You’re not just missing the person.
You’re missing the relief, the hope, and the emotional payoff that followed distress.

Attachment Wounds Get Activated

We don’t enter relationships as blank slates.

If you have underlying attachment wounds—like fear of abandonment, not feeling chosen, or needing to earn love—those wounds can get activated in certain relationships.

And here’s the hard truth:

Sometimes we feel the strongest pull toward people who mirror those wounds.

Why?

Because the relationship unconsciously becomes an opportunity to “finally get it right.”
To be chosen this time. To be enough this time. To fix something old through something current.

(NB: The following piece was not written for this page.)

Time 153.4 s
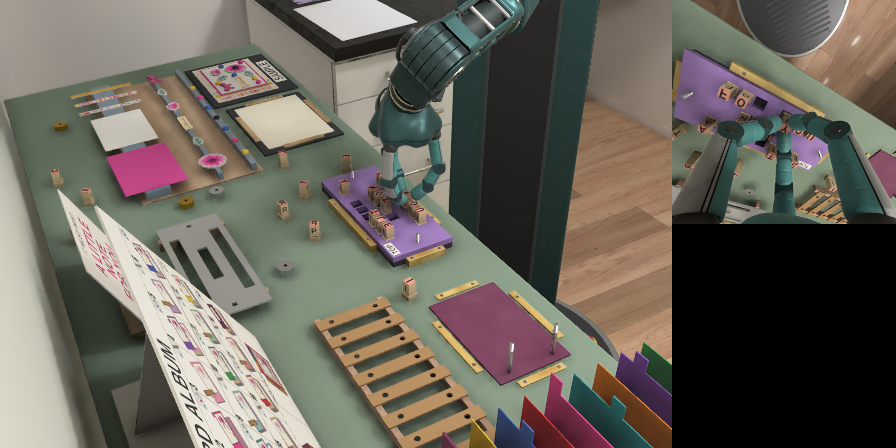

So when that relationship ends, it doesn’t just feel like losing them.
It feels like losing the chance to heal something deeper.

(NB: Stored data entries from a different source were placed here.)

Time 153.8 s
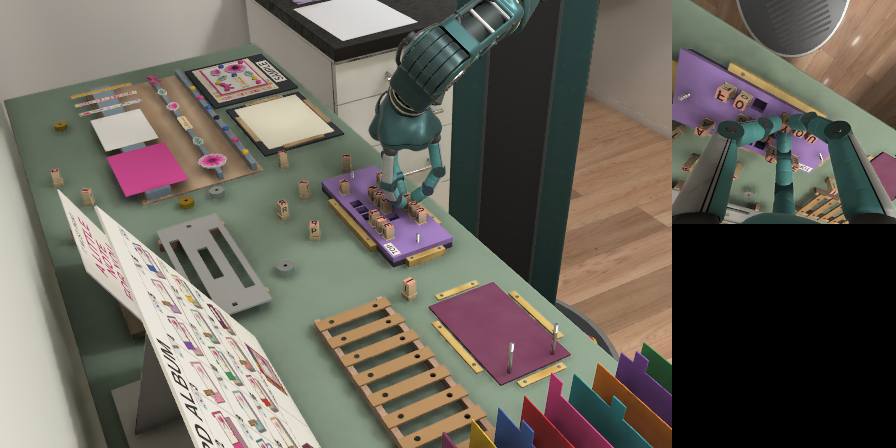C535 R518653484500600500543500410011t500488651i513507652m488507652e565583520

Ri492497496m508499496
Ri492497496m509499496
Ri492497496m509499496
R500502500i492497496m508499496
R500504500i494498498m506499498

You’re Missing the Version of Them You Hoped For

Another layer: you’re not always missing who they actually were.

You’re often missing:

  • Their potential
  • The good moments
  • The version of them that showed up sometimes
  • The future you imagined together

Your mind highlights the meaningful pieces and softens the painful ones. This isn’t you being irrational—it’s your brain trying to make sense of loss.

Familiar Doesn’t Mean Healthy

For many people, especially those with past relational wounds, familiarity can feel like safety—even when it isn’t.

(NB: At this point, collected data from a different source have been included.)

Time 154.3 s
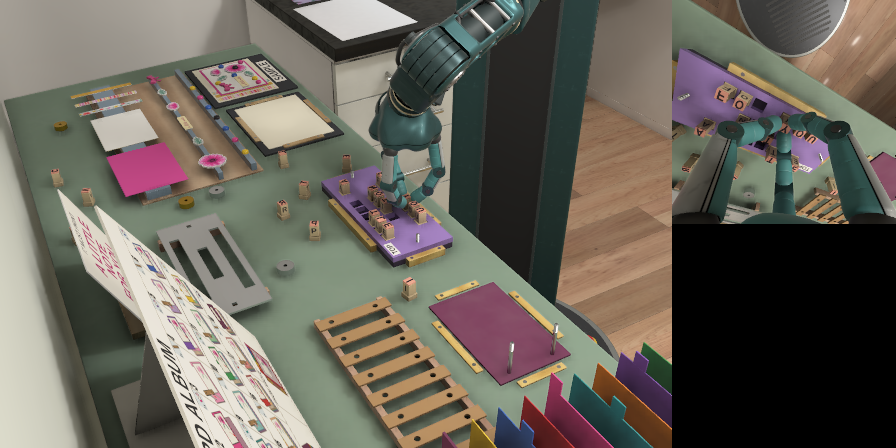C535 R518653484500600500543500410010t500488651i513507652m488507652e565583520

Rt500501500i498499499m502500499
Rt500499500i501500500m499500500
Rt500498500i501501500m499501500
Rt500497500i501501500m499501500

If chaos, inconsistency, or emotional unavailability feels familiar, your nervous system may interpret that as “normal.”

So when the relationship ends, what you’re feeling isn’t just loss—it’s disorientation.

Healthy can feel boring.
Calm can feel unfamiliar.
And the absence of intensity can feel like something is missing.

Missing Them Doesn’t Mean You Should Go Back

This is the part people struggle with most.

You can:

  • Miss them
  • Love parts of them
  • Feel pulled toward them

…and still recognize that the relationship was not healthy for you.

Two things can be true at once.

Missing someone is a reflection of attachment, not necessarily compatibility or safety.

What Actually Helps

Instead of trying to “stop missing them,” it’s often more helpful to understand what your system is doing.

You might ask yourself:

  • What did this relationship make me feel that I’m craving now?
  • What part of me felt seen—or wanted to be seen—by them?
  • What patterns from my past might have been activated here?

And more importantly:

  • What would it look like to meet those needs in a healthier, more stable way?

Final Thought

Missing someone who wasn’t good for you doesn’t mean you’re broken.

It means your brain formed an attachment.
It means your nervous system adapted.
It means something in that relationship connected to something deeper in you.

Healing isn’t about pretending you don’t miss them.

It’s about understanding why you do—and choosing something healthier anyway.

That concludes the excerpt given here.